As Kyle Korver stepped to the free throw line with 16.9 seconds left in the fourth quarter, Philips Arena was the loudest it had been that night. It was almost surreal. Korver was being booed at the line by fans in his own city, in a game against a Western Conference team from across the country barely hanging on to the number 8 seed in the playoffs.

“I just hear noise, good or bad” he said. “In my mind, they were cheering for us.”

It would seem unconscionable for a shooter stepping to the line in his home building to get that kind of treatment with the game on the line, but that’s how it happened.

“I’m used to it,” said guard Devin Harris who got the start for the injured Jeff Teague. “It’s funny actually, it’s not just the Lakers, it’s different teams with winning records. We just look at it as a challenge and we’re happy to get a win for our fans.”

The crowd at Philips Arena on Wednesday night was only about 30 percent Hawks fans, based on ocular estimates, but for most of the evening they made the most noise. With the Lakers down by as many as 14 points in the third quarter, the sea of purple and gold had little to cheer about.

But with 10:38 left on the clock, Lakers guard Kobe Bryant went on a spectacular tear to bring the team back, scoring 20 points in a little over seven minutes.

From there, the lead went back and forth, with the teams exchanging momentum after seemingly every timeout. The Lakers led by as many as four, while the Hawks were able to pad their advantage by five after Harris went on a scoring spree of his own.

In the absence of Josh Smith, Jeff Teague, Zaza Pachulia, Lou Williams and DeShawn Stevenson, guys like Shelvin Mack, Johann Petro and John Jenkins were forced to step in and they came up big. Jenkins scored 12 points and shot 50 percent from three-point range, while Mack handled duties at the point guard for stretches, playing 14 minutes and scoring seven points. Petro started the game at center and defended Lakers’ All Star Dwight Howard all night, equaling his point total (10) and nabbing a double-double with 11 rebounds.

The breakout star of the night for the Hawks, though, was Al Horford, who, despite a modest scoring night (14 points, 14 rebounds), led the team emotionally on offense and defense.

“I thought Al set the tone for the game, he really did,” said Hawks coach Larry Drew.

Horford threw down a series of big dunks early in the first quarter to get the Hawks’ momentum rolling, including a one-handed an alley oop jam that brought the crowd, dressed in red and purple alike, to its feet.
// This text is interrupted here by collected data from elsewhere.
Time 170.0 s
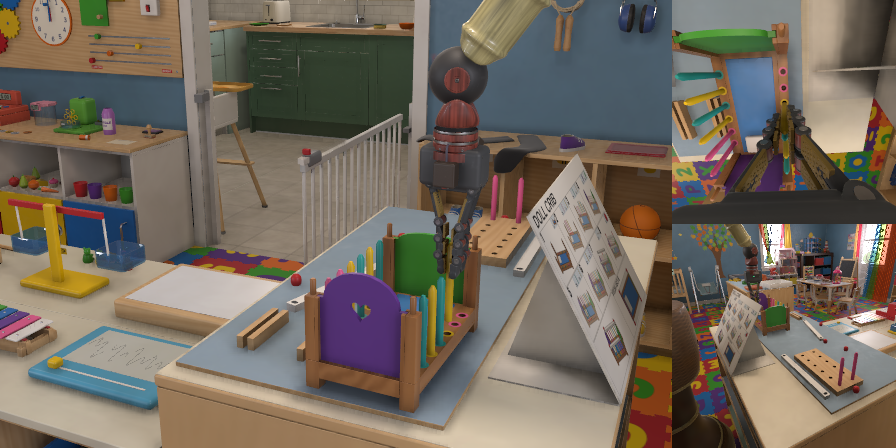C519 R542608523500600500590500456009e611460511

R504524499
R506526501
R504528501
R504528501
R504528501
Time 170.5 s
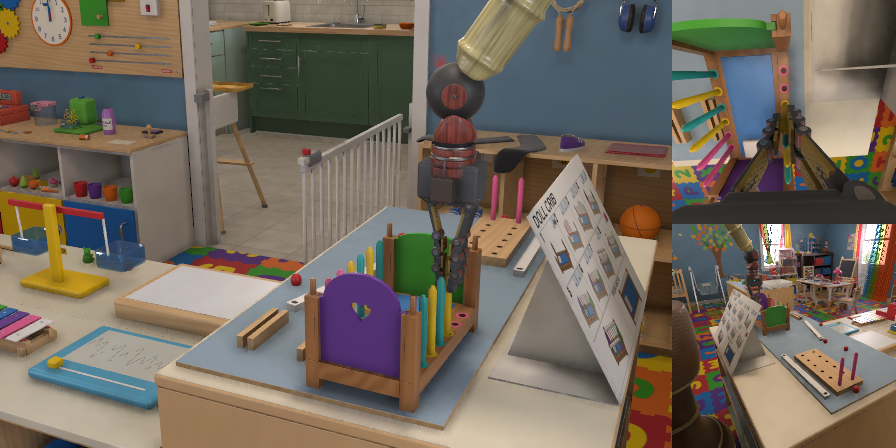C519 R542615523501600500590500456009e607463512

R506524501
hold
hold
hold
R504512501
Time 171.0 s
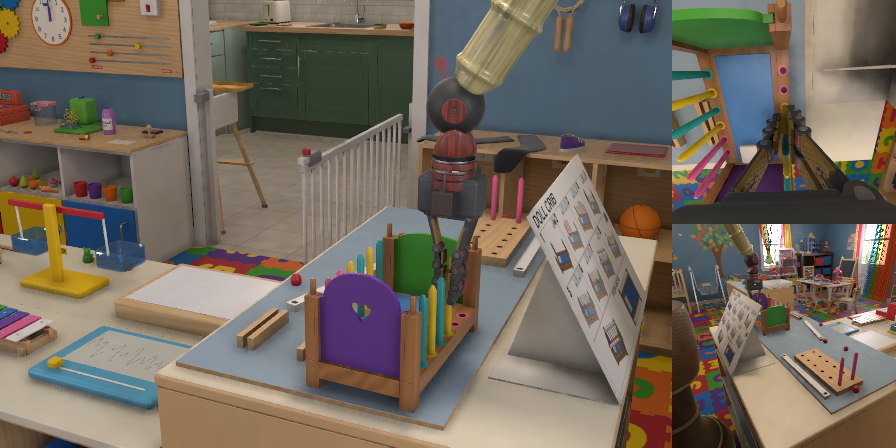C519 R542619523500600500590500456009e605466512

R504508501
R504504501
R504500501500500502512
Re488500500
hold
Unfortunately the standout team effort from the Hawks was taken like pearls to swine.

Certainly, the team has been more than an occasional disappointment this season and in seasons past, but the guys that were on the floor Wednesday night deserved better than what they got from their hometown crowd.

“[The team] just went out there and handled our business,” Horford said of responding to a hostile home crowd, “and our fans got behind us.”

The players are thankful to those fans. More than most people realize.